Copyright © 2011 Hindawi Publishing Corporation. This is an open access article distributed under the Creative Commons Attribution License, which permits unrestricted use, distribution, and reproduction in any medium, provided the original work is properly cited.


Objectives: Oxidized low-density lipoprotein (ox-LDL) is considered to be a key factor of initiating and accelerating atherosclerosis. The objective of this study was to investigate the role of ox-LDL in young patients with coronary artery disease (CAD).

Methods: 128 consecutive angiographically proven young CAD patients (aged ≤ 55 years) were enrolled, and 132 age-matched non-CAD individuals (coronary angiography normal or negative finding by coronary ultrafast CT) were set as control group. Conventional risk factors (hypertension, dyslipidemia, diabetes mellitus, obesity, smoking) were evaluated in the two groups. Ox-LDL was measured by competitive ELISA. Framingham risk score (FRS) and absolute 10-year CAD events risk were calculated for each individual.
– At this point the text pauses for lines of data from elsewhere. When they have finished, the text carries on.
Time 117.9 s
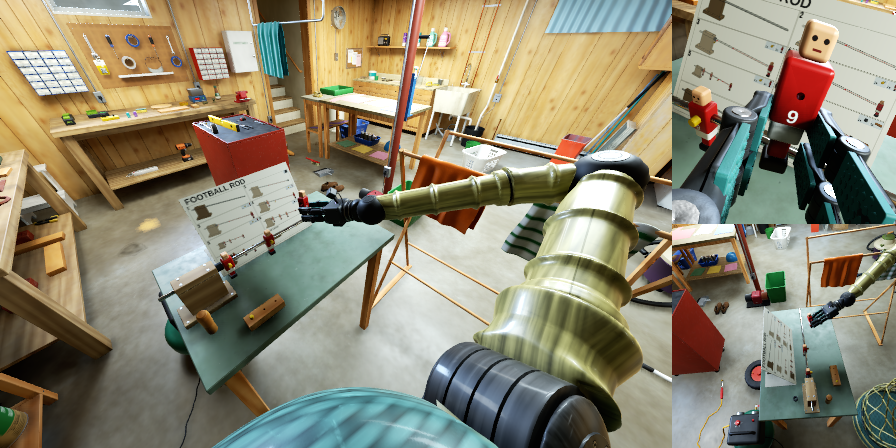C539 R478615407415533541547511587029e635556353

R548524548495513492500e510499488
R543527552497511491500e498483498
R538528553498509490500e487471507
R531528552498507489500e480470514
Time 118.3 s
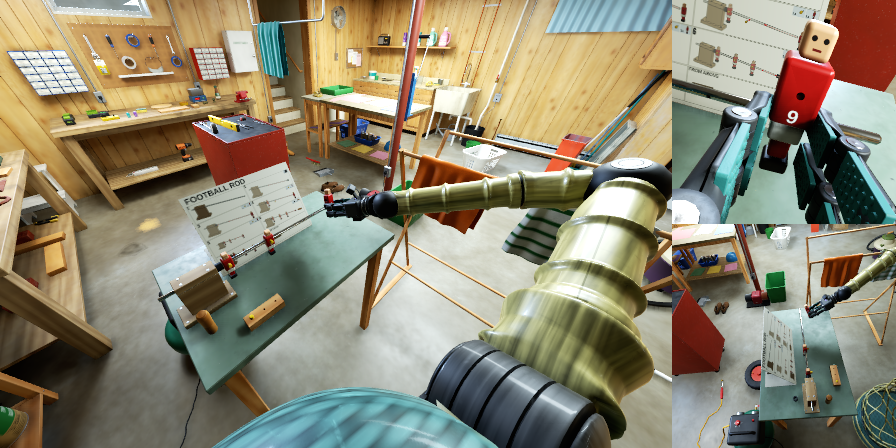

Results: Male sex was more prevalent in group CAD than in control (87.5% vs. 62.1%; P < 0.01). There were significant differences in smoking history (P < 0.01) and triglyeride (TG) and ratio of apolipoprotein B/apolipoprotein A1 (ApoB/ApoA1) (both P < 0.05) but no remarkable difference in other conventional risk factors (all P > 0.05) between group CAD and control. Level of ox-LDL was significantly higher in group CAD than in control (P < 0.01). Multivariate logistic regression showed that male sex (OR, 4.54; 95%CI, 1.76–9.77), smoking quantity (OR, 2.78; 95%CI, 1.34–4.25), TG (OR, 1.42; 95%CI, 1.18–2.83), ApoB/ApoA1 (OR, 1.73; 95%CI, 1.32–4.23), and ox-LDL (OR, 2.15; 95%CI, 1.37–6.95) were independently correlated with CAD in young patients. Area under the curve (AUC) of receiver operating characteristic (ROC) curve of TG, ApoB/ApoA1, and ox-LDL was 0.831, 0.866, and 0.935, respectively (P < 0.001).

Conclusions: Ox-LDL is an important independent risk factor for CAD in young patients after adjusting other risk factors such as smoking, TG, and ApoB/ApoA1.